In Part 3, Schell examines the choices we face, if we're to lessen or remove the nuclear threat. He stops short of proposing any political solution of his own but suggests that the task of finding one needs to be put at the top of mankind's agenda.
He argues that the ''invention of nuclear weapons'' made it no longer possible ''for violence to . . . . break down the opposition of the adversary; it can no longer produce victory and defeat. . . .''
He challenges the doctrine that huge, balanced weapon stockpiles will forever deter weapon use. He also insists that we need to devise a new political framework to replace war in the settling of disputes, and that our system of sovereign states is outmoded in the nuclear age.''
The self-extinction of our species,'' he writes, ''is not an act that anyone describes as sane or sensible: nevertheless it is an act that, without quite admitting it to ourselves, we plan in certain circumstances to commit.'' We might be galvanized into it by events, as we nearly were during the Cuban missile crisis of 1962, or we might blunder into it through a defective computer or human error.
Must the world live indefinitely under this threat? Schell doesn't think so. We can unmake nuclear weapons, he says, and we can fashion a new system to replace national sovereignty. But to do so depends on all of us. ''Social revolutions . . . . usually cannot occur unless they are widely understood and supported by the public.''
Some critics have faulted the book for being hard to follow, or merely belaboring the obvious, or betraying an utter lack of sophistication.

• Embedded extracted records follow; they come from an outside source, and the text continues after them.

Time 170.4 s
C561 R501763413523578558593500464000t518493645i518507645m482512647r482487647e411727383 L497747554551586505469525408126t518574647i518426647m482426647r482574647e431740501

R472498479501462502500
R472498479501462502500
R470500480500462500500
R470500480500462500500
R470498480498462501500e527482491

These criticisms are unwarranted. Though at times philosophical and repetitive, the book certainly won't overtax the powers of ordinary readers. The latter charges are grossly unfair, if one assumes that policy statements amount to more than posturing and that world leaders would indeed use their weapons if the situation became dire enough. In this case, the public needs to appreciate the magnitude of the choices and sacrifices involved and become more thoughtfully and vocally engaged in arms-limitation considerations. And this is a book that speaks to the public.

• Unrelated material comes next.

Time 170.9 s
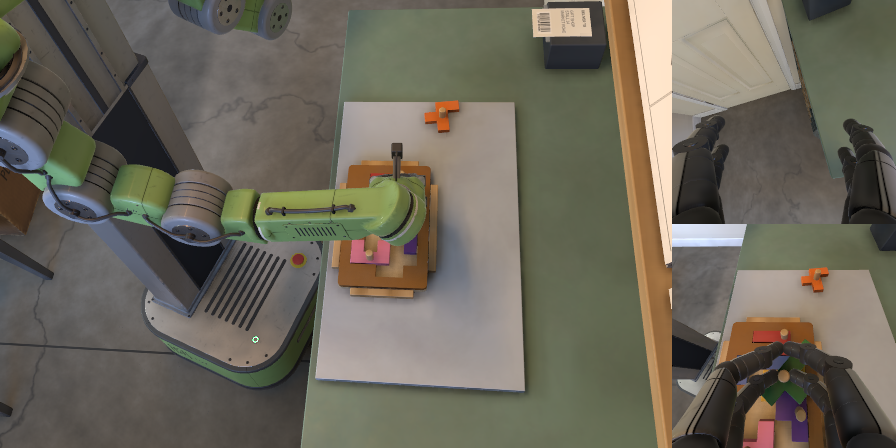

Schell anticipates and answers the charge of naivete in a passage that eloquently sums up the two opposing points of view:
''People seem to have decided that our collective will is too weak or flawed to rise to this occasion. They see the violence that has saturated human history , and conclude that to practice violence is innate in our species. They find the perennial hope that peace can be brought to the earth once and for all a delusion of the well-meaning who have refused to face the 'harsh realities' of international life - the realities of self-interest, fear, hatred, and aggression. They have concluded that these realities are eternal ones, and this conclusion defeats at the outset any hope of taking the actions necessary for survival. Looking at the historical record, they ask what has changed to give anyone confidence that humanity can break with its violent past and act with greater restraint. The answer, of course, is that everything has changed. ... To the old truth that all men are brothers has been added the inescapable new truth that not only on the moral but also on the physical plane the nation that practices aggression will itself die. . . .''
We owe Schell a debt of gratitude for launching a public debate that is long overdue and for which we all may be better prepared now than we were 30 years ago. This book will have a special place on my shelf - or rather not on the shelf, but in the hands of anyone I can persuade to read it.